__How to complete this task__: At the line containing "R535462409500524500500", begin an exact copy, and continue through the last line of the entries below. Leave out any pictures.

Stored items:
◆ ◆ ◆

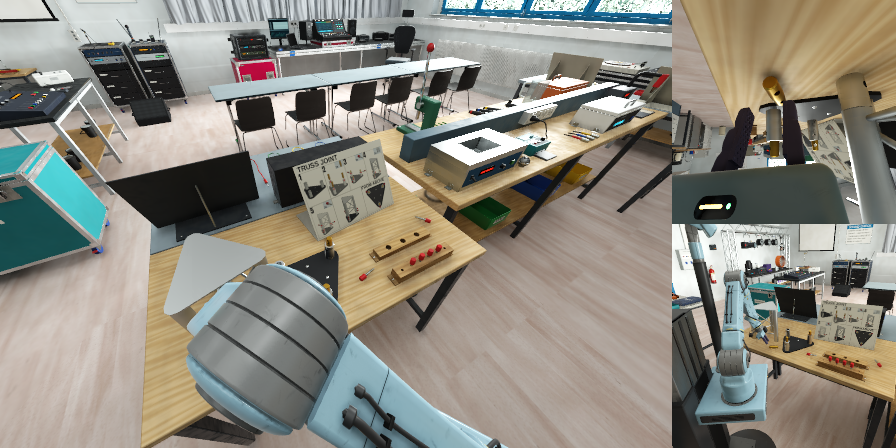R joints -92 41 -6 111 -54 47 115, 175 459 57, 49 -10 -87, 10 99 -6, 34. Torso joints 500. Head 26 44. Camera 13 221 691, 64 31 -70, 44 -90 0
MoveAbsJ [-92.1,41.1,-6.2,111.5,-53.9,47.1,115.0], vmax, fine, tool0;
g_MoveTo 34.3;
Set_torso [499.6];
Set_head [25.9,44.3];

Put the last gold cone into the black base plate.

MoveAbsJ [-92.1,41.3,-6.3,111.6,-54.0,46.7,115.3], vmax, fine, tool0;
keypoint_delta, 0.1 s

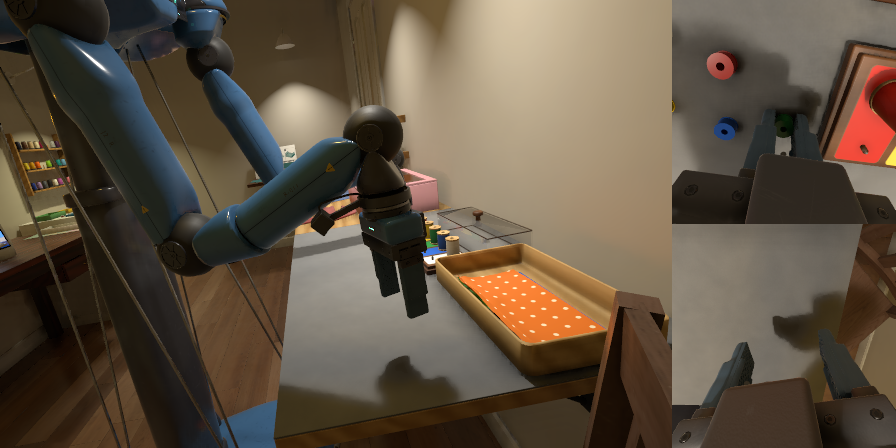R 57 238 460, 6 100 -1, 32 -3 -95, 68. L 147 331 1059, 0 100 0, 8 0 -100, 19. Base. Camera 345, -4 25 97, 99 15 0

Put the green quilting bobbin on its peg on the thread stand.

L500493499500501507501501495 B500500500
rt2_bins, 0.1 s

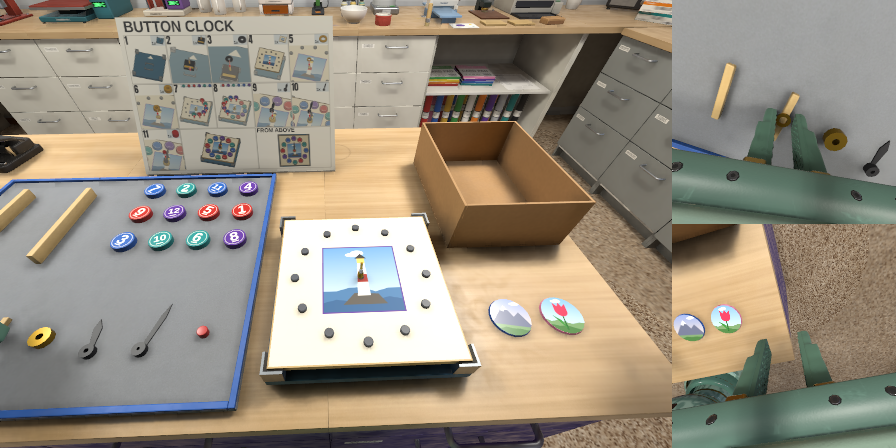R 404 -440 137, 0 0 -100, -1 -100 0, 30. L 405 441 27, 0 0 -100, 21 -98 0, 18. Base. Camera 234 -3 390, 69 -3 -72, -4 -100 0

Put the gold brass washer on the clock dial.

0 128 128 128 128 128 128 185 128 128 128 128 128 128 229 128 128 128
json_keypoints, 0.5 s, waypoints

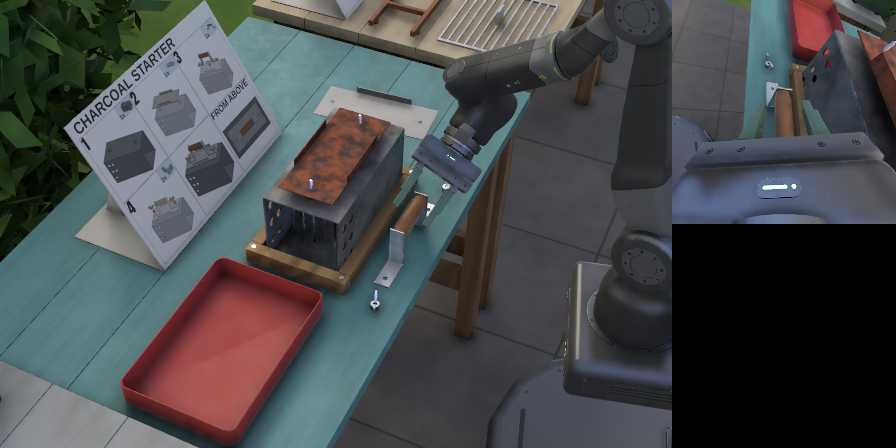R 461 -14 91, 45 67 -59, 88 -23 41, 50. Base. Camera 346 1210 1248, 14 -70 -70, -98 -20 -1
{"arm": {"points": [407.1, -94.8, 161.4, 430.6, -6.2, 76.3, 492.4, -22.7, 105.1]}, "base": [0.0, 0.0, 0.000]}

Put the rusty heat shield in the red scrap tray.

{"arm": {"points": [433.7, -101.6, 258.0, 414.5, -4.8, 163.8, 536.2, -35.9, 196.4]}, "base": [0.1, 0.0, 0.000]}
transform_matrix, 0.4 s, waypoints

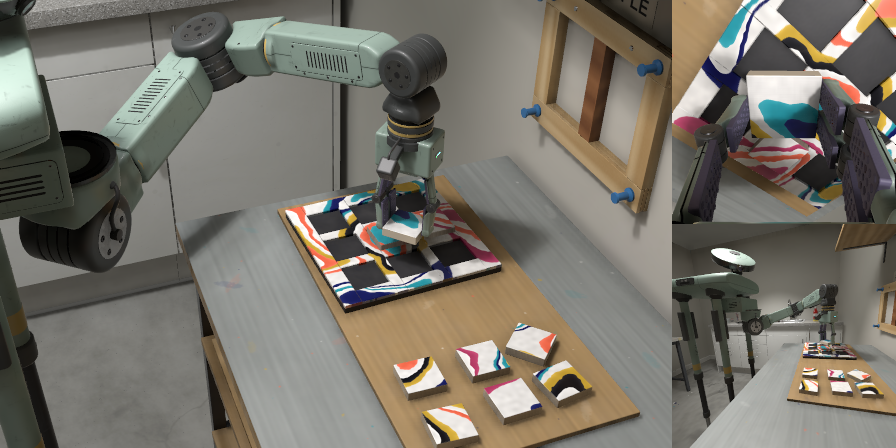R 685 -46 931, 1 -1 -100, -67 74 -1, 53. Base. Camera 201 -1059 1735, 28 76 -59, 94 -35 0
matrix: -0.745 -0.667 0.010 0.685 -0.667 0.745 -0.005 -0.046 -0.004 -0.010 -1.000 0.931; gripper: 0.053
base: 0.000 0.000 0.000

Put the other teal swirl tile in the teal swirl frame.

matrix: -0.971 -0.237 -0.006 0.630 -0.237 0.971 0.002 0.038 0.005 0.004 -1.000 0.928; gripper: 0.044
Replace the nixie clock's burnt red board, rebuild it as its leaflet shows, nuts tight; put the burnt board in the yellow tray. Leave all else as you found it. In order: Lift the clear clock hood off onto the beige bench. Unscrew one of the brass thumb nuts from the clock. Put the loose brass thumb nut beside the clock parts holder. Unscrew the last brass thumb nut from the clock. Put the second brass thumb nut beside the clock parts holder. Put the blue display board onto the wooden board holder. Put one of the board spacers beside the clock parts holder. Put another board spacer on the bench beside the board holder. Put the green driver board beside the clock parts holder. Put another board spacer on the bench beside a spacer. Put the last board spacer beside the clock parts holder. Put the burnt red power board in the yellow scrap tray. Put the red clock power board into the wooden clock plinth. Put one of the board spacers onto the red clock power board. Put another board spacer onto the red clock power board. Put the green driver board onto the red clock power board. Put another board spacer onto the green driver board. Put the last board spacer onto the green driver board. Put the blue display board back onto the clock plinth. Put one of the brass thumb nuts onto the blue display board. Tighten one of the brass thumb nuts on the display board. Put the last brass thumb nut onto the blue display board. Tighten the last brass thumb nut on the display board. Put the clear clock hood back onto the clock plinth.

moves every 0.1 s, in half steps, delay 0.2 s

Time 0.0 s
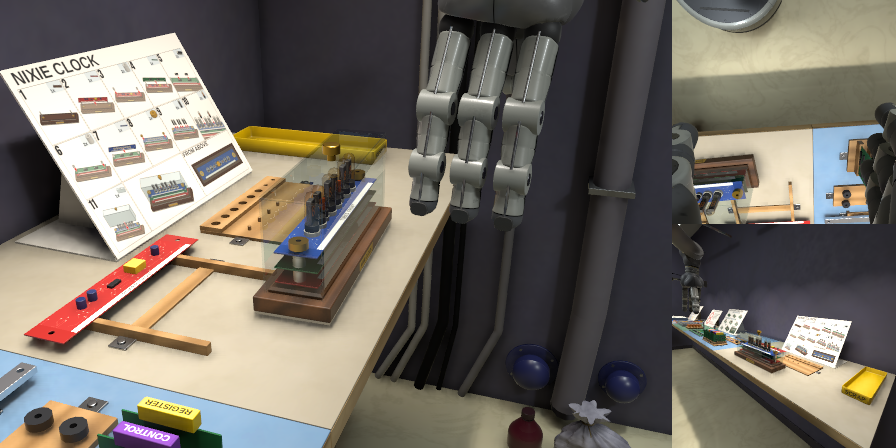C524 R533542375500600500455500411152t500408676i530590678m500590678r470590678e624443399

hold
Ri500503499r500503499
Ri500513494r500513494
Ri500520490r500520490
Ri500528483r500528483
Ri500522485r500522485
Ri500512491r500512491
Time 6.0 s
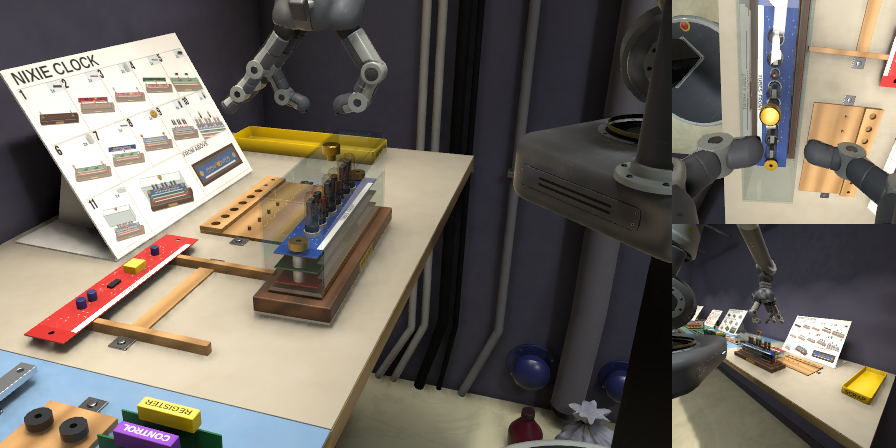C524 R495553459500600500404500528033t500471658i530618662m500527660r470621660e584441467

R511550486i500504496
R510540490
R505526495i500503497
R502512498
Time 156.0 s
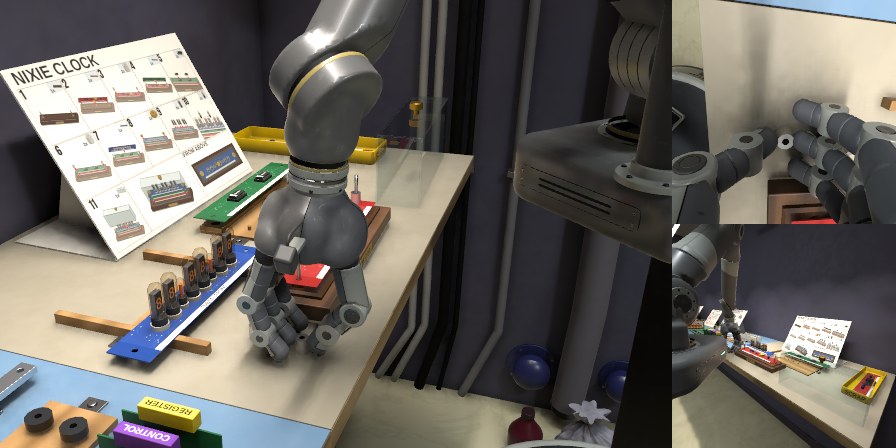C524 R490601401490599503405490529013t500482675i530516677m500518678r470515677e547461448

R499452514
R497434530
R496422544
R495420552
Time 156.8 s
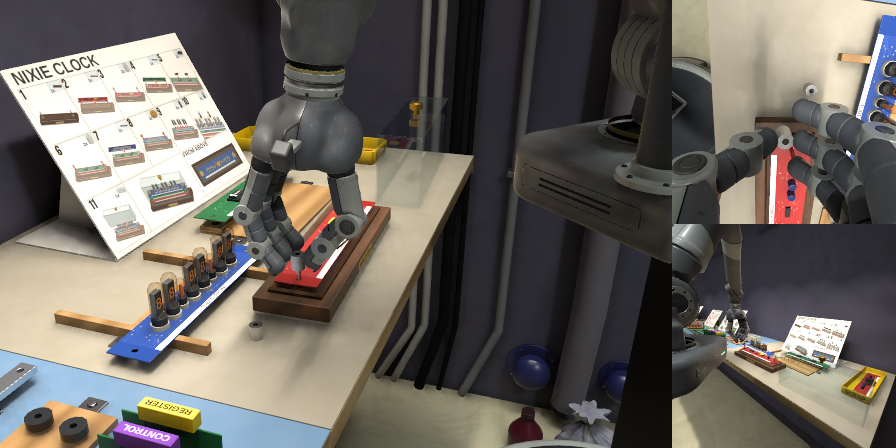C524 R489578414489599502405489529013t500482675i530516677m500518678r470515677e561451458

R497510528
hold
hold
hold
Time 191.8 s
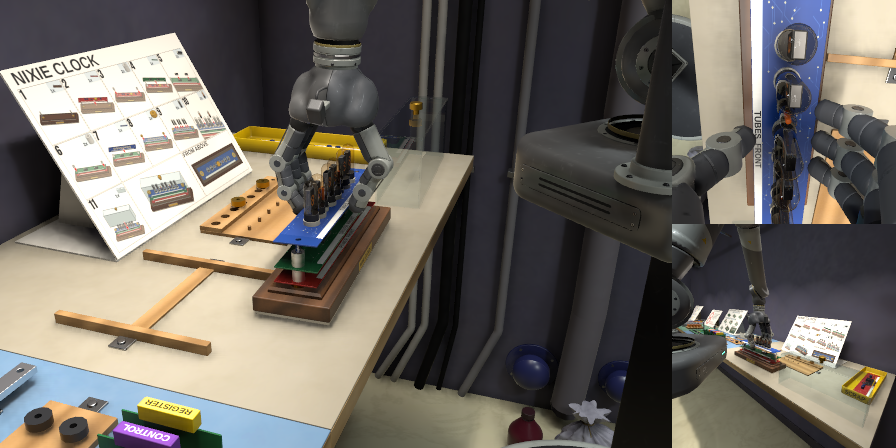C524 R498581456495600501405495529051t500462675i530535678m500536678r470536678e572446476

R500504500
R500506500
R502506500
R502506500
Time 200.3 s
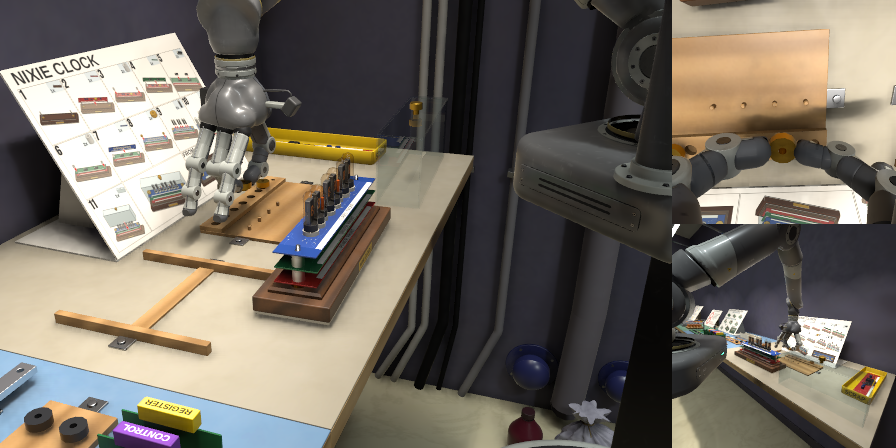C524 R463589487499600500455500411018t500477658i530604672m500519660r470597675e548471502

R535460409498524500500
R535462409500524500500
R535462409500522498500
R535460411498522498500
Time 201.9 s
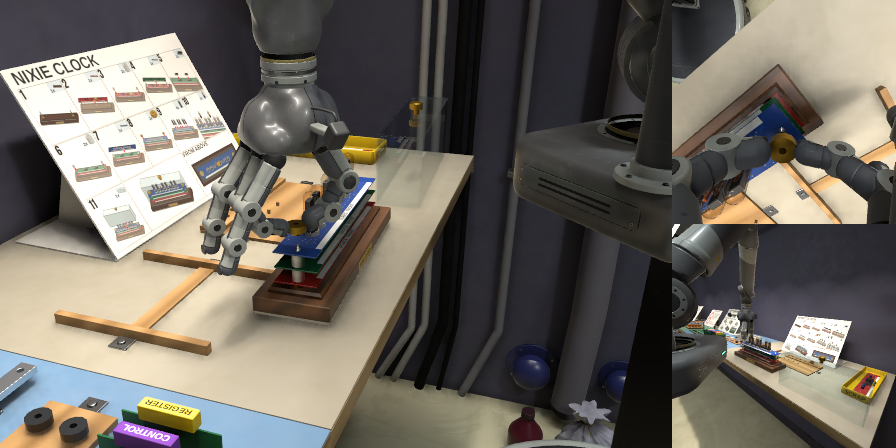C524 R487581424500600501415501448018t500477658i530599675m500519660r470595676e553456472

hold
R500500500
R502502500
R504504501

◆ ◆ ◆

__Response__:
R535462409500524500500
R535462409500522498500
R535460411498522498500
Time 201.9 s
C524 R487581424500600501415501448018t500477658i530599675m500519660r470595676e553456472

hold
R500500500
R502502500
R504504501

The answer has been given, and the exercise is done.